Двух гостей я знала. Оба были из соседнего дома, приятели отца, доминошники: инженер теплосети, худосочный Владимир Петрович в очках, которые он помянутою поправлял, и бравый пенсионер Панасенко, хохотавший и евший за двоих. Был тут и тот самый бровастый сослуживец отца. Он мне сразу подмигнул: помнишь, мол? Рядом с ним сидела его жена, манерная женщина средних лет в парике. Меня она тотчас стала звать «девочкой», причем сюсюкала, как полоумная.
Еще двое как-то не подходили к этому столу. Ему было лет тридцать, не больше, а ей и того меньше. Оба помалкивали и изредка поглядывали друг на друга, словно спрашивая: не пора ли смываться? Вскоре я поняла, что он, как и отец, прораб, а его болезненная, бледная жена — учительница.
Я пригубила рюмку вина, послушала, как отец и доминошники осуждают происки какого-то Власова, продавшего «Запорожец» и купившего «Жигули», и уже собиралась улизнуть. Но отец обнял меня за плечи и притянул к себе.
— А что, дочь, обсудим-ка твое будущее, а? — добродушно предложил он.
Я испугалась до дрожи в коленях.
— Нет, папа, не надо. Не сейчас.
— А чего «не надо»? Чего «не сейчас»? Люди свои.
— Нет, папа… пожалуйста! — взмолилась я.
— Ну, смотри… — Он отпустил мои плечи, разочарованный и недовольный. — А то, глядишь, и устроили бы тебя прямо сейчас на работу. Вон к Вите под начало… — Он посмотрел на молодого мужчину. — Тебе же учетчицы нужны, Витя, а?
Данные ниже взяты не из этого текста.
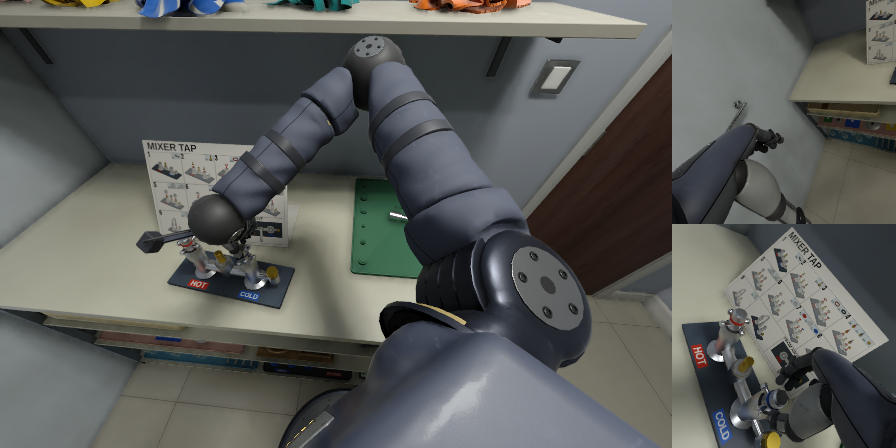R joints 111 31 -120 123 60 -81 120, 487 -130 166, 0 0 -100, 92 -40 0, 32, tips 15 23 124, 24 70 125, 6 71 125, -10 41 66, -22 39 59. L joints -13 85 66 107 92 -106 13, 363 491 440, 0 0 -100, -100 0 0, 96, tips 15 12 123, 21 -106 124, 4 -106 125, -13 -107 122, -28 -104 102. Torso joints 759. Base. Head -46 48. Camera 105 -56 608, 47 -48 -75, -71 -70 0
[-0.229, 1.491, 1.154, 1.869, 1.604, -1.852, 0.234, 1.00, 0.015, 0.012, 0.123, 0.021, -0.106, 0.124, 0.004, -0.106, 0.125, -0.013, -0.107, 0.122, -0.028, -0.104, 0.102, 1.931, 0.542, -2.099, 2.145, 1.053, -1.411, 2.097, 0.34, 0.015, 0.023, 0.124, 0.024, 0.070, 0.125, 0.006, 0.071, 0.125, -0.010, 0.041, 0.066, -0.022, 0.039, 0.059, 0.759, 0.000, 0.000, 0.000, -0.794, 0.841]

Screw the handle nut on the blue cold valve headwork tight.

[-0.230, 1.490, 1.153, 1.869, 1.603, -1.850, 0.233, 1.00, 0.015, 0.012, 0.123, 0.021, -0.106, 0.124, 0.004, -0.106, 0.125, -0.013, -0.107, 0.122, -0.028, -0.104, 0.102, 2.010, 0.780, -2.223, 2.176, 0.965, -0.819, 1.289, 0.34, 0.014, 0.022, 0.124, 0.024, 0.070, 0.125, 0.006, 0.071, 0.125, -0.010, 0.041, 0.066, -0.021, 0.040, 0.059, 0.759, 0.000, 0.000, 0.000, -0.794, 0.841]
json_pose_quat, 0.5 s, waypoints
— Нужны, — сухо ответил тот, подняв глаза от тарелки.
— Ну, вот. Сколько ты им платишь? Сто сорок?
— Вы же знаете, восемьдесят.
— Ну я-то знаю, конечно. Это если на должности учетчицы. А можно ведь, чтобы работала учетчицей, а числилась как инженер. Такое бывает? — Отец засмеялся. И все засмеялись.